When I consider what direction to take HIE, I do what any entrepreneur would do… I look at the market, market trends, what is deemed valuable and worthless, what is used and what is not used. I then extrapolate from that and determine how to move HIE in a direction that makes sense given not only current habits and patterns of technology use, but also what does history tell us about the path forward. I then try and pick a point on that path forward and plant a flag, an objective to reach. In small, bite sized chunks, I then move up the path, a path that never stops, but always delivers a scenic, valuable view. For those of you reading this and thinking of the now famous (or infamous depending on your perspective) phrase, “bridge to nowhere”, the path I write of is not a path to nowhere; it is a path to the future.
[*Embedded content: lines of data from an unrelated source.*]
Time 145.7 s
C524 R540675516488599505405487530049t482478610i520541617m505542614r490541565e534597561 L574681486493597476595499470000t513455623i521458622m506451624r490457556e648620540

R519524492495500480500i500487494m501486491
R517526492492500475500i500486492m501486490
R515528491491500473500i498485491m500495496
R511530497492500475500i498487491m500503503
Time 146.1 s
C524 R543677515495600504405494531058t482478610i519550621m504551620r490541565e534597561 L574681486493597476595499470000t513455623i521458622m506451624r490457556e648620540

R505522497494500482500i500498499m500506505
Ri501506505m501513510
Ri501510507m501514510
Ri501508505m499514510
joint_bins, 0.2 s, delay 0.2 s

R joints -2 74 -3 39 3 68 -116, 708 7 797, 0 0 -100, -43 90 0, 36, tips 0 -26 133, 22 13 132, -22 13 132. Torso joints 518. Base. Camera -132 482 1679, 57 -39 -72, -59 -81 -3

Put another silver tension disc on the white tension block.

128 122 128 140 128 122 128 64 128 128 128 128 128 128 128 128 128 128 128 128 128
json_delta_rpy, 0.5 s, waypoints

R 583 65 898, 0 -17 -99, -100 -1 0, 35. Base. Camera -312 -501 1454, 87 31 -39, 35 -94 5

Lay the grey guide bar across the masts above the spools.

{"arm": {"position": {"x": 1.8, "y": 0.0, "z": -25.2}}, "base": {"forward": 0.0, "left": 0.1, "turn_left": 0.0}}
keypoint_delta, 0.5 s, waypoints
A path to better health information delivery and by extension improved patient care.
In technology years, I need only go back a short while to evaluate innovations and glean direction. As with any entrepreneurial endeavor, evolving HIE has risks. But, risks can be mitigated. So, let’s take a look at two unrivaled market leaders for some insight. Over the past decade, give or take a few years, we’ve witnessed a clear path from silo-based systems to sophisticated search (i.e., pull) tools ala first generation Google to individual profile-based information delivery (i.e., push) ala Google Ads, new Google search algorithms and, of course, Facebook.
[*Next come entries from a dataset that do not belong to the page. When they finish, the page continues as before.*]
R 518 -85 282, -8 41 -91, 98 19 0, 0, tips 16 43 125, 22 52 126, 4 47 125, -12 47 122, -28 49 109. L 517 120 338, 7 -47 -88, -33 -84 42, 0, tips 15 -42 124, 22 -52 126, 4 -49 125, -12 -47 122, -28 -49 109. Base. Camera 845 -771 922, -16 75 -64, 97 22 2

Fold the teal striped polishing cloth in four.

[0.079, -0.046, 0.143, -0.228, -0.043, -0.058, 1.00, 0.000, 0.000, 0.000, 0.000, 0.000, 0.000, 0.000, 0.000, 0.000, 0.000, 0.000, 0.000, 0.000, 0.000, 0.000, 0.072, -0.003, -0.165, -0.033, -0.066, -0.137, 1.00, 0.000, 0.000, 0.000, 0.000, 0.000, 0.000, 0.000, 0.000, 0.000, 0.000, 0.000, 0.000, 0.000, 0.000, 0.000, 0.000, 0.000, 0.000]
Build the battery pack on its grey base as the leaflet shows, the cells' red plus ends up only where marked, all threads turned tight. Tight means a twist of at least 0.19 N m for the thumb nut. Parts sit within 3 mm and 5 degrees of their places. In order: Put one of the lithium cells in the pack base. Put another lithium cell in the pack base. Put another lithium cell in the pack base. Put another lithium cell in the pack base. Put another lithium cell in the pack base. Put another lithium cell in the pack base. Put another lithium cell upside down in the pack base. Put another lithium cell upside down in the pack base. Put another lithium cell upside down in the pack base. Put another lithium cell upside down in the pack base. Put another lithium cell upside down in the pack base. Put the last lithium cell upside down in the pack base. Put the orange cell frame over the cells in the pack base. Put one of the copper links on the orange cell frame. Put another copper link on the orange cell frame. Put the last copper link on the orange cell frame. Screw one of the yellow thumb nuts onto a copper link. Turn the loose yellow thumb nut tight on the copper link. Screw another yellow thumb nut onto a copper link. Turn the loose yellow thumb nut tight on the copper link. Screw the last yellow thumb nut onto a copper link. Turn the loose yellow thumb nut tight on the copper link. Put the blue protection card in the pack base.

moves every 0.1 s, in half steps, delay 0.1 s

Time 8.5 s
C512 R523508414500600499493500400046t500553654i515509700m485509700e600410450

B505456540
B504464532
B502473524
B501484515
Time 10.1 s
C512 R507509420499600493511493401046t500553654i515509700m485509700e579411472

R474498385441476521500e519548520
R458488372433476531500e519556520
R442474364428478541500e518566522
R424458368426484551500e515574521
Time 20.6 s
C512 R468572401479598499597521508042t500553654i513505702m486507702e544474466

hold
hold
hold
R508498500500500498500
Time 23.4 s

Google essentially started as a logical simplification of an increasingly difficult task – find information stored in a very diverse and geographically and technologically disparate, increasingly large network known as cyber-space. Google developed innovative ways to aggregate content from any public website, regardless of format, organization, or corporate entity (sound familiar?). Google’s brilliance was in their simplicity; users could visit their single text box web site and ask simple questions of the entire Internet and get consolidated, meaningful responses in the form of usable, readily accessible information. This should sound familiar, because in healthcare we have the same issue, diverse, geographically and technologically disparate systems, which all house critical information that when consolidated create a sum that is far greater than the parts. Health Information Exchange has successfully begun to address this problem – the consolidation of and access to health information generated and natively stored in multiple facilities, disparate health IT systems, and various corporate entities. That’s HIE Act I –query methods (i.e. pull metaphor) for information exchange.
HIE Act II gets very exciting and follows more closely to the Facebook paradigm, thus setting healthcare exchanges up for true collaborative computing in the social networking sense – a highly specialized social network. By collecting end-user profile information, cloud-based applications intelligently deliver (i.e., push) mass-customized information to subscribers, which in the case of Facebook is a staggering 500 million plus unique users.
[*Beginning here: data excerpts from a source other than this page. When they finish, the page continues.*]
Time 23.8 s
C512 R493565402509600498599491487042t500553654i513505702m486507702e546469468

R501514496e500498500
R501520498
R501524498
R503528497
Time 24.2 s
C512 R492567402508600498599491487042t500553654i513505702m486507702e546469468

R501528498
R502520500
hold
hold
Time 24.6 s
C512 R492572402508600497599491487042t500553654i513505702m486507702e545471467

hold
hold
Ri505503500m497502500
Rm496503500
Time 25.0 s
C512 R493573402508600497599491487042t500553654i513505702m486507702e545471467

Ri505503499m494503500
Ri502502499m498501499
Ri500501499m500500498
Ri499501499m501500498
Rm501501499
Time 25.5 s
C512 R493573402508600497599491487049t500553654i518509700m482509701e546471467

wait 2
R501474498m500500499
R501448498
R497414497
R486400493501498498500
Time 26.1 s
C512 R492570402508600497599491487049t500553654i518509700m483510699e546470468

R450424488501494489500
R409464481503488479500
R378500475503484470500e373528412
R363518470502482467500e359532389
How does this manifest in health information exchange? Well, I’ve spent a good deal of time pondering this question. And, the answer is that it manifests in many very useful ways. Originally as a means to avoid information overload for physicians, HIE vendors, such as MobileMD, innovated and invented new ways to provide PHI consumers (i.e., providers, patients, and payors) the ability to create mass-customized subscription profiles to control the flow of information. This added the intelligent push metaphor to providers, in particular. The result is better information automatically delivered where it is needed and when it is needed.
So, as I consider an “intelligent push encore” for HIE, I have come to the realization that the profile-based push metaphor not only benefits physicians and payors through intelligent filtering, rapid delivery of pertinent information, and the elimination of unnecessary, and redundant PHI, the profile-enhanced push metaphor stands at the precipice of effectively and usefully bringing HIE to the patient population – a truly staggering opportunity, a tipping point.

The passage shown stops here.